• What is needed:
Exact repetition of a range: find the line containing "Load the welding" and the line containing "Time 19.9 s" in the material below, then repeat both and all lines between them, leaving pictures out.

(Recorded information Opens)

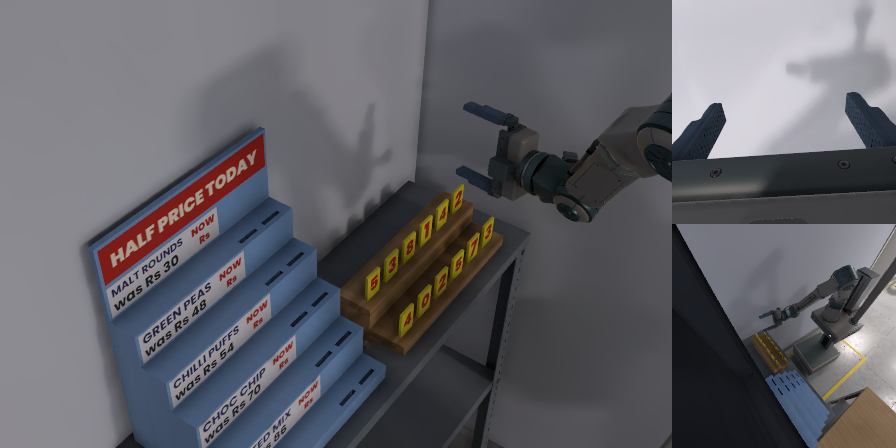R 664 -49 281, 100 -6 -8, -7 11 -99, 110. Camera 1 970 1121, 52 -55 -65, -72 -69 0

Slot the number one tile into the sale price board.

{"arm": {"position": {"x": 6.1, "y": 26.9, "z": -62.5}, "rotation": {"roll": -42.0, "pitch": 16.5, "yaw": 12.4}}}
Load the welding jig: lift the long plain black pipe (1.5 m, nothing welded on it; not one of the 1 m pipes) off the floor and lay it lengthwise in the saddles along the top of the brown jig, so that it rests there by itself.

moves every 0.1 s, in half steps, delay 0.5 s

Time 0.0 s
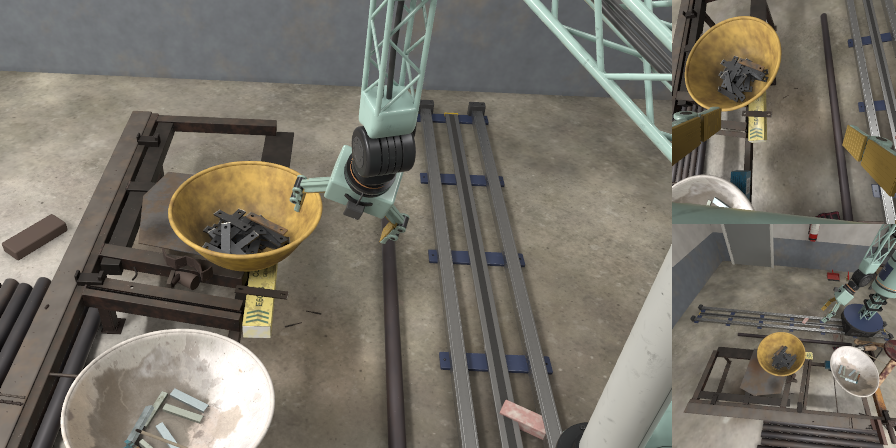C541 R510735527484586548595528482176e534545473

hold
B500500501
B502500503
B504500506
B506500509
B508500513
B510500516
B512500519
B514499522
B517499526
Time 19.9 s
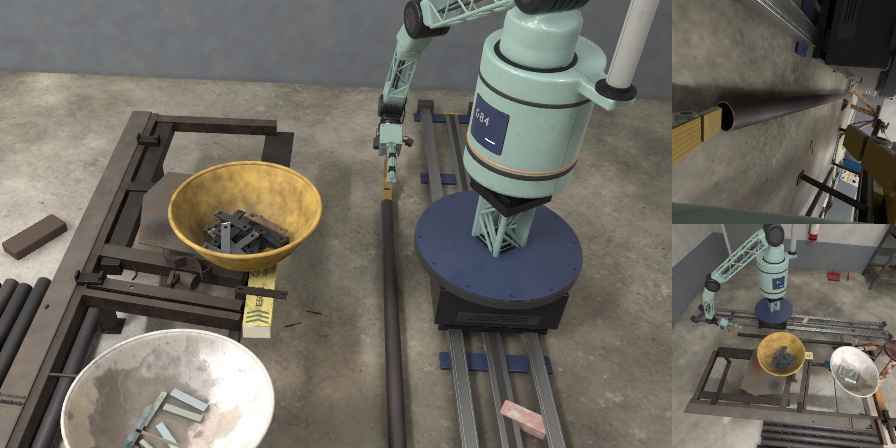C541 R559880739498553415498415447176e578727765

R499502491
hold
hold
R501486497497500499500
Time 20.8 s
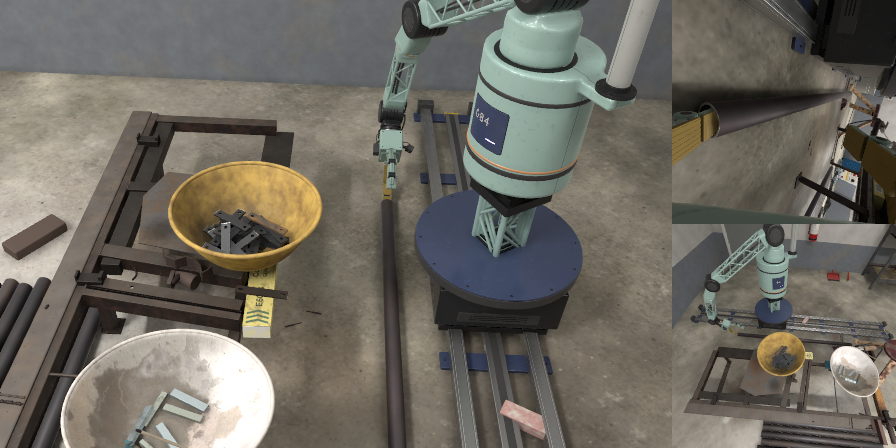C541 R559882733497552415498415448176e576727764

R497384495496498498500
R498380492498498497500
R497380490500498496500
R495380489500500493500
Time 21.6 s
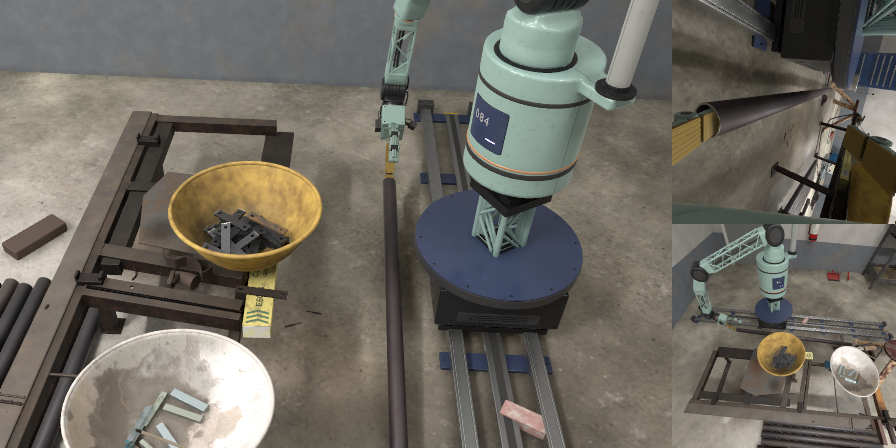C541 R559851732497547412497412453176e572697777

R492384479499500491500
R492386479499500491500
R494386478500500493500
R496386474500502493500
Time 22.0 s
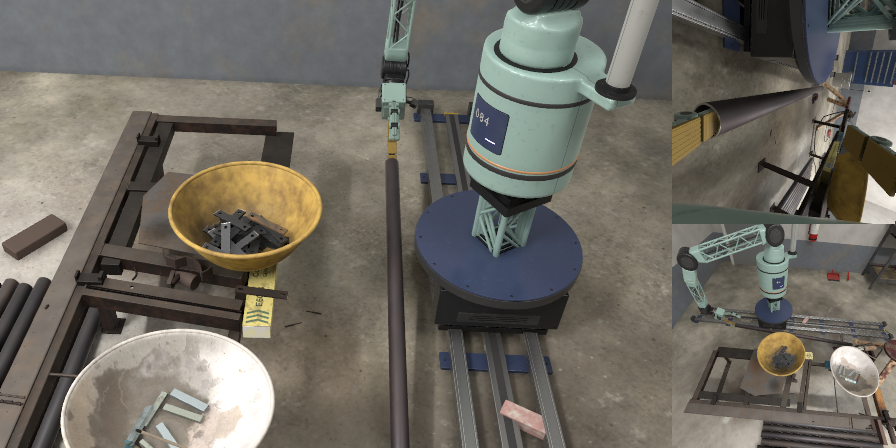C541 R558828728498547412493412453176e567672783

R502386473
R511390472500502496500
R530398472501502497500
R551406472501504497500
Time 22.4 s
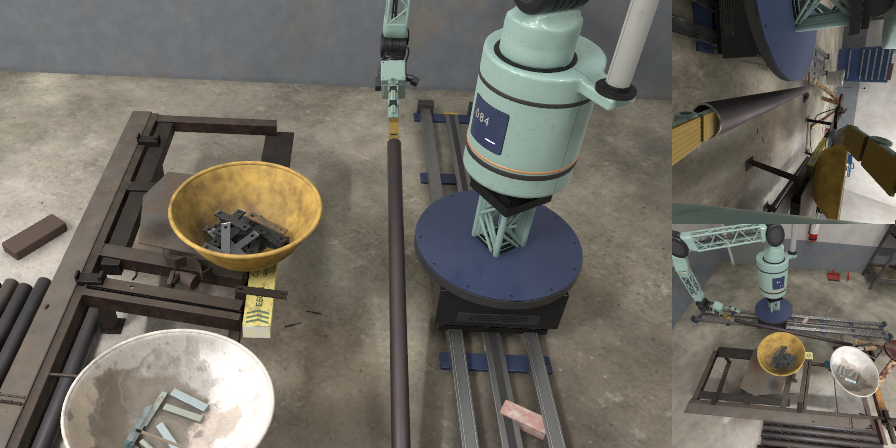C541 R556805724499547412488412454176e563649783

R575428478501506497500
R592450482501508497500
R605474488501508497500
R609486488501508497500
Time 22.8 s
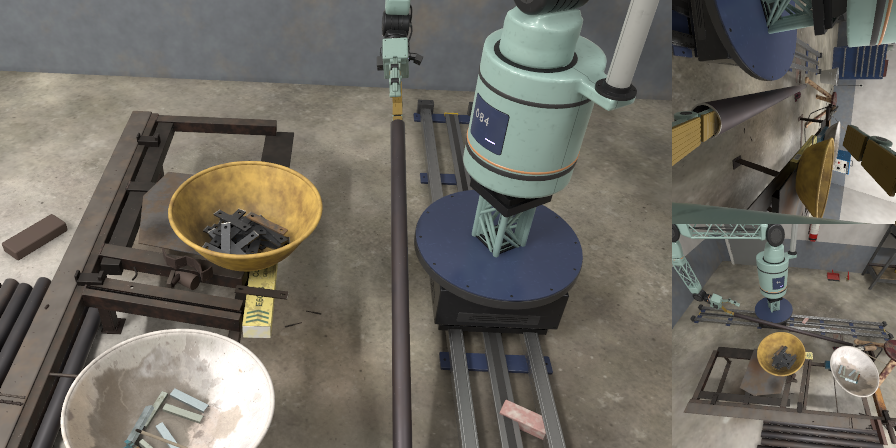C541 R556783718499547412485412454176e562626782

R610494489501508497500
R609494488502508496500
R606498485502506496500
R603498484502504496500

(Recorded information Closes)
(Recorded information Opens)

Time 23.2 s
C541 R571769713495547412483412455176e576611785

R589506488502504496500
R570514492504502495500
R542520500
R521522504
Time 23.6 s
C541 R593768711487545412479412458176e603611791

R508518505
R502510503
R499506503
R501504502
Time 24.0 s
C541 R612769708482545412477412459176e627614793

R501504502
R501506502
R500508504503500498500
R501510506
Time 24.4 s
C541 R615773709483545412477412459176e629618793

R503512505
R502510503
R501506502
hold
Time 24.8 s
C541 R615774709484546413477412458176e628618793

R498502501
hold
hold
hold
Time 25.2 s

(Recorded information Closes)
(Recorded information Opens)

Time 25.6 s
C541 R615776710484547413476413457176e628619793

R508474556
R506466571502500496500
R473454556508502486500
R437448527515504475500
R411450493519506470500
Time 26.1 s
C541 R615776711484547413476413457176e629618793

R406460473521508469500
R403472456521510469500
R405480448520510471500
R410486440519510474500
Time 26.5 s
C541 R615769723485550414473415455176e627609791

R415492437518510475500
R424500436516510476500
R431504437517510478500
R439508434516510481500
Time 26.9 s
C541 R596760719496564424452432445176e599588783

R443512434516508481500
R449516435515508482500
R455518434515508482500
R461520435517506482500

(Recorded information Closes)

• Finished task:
Load the welding jig: lift the long plain black pipe (1.5 m, nothing welded on it; not one of the 1 m pipes) off the floor and lay it lengthwise in the saddles along the top of the brown jig, so that it rests there by itself.

moves every 0.1 s, in half steps, delay 0.5 s

Time 0.0 s
C541 R510735527484586548595528482176e534545473

hold
B500500501
B502500503
B504500506
B506500509
B508500513
B510500516
B512500519
B514499522
B517499526
Time 19.9 s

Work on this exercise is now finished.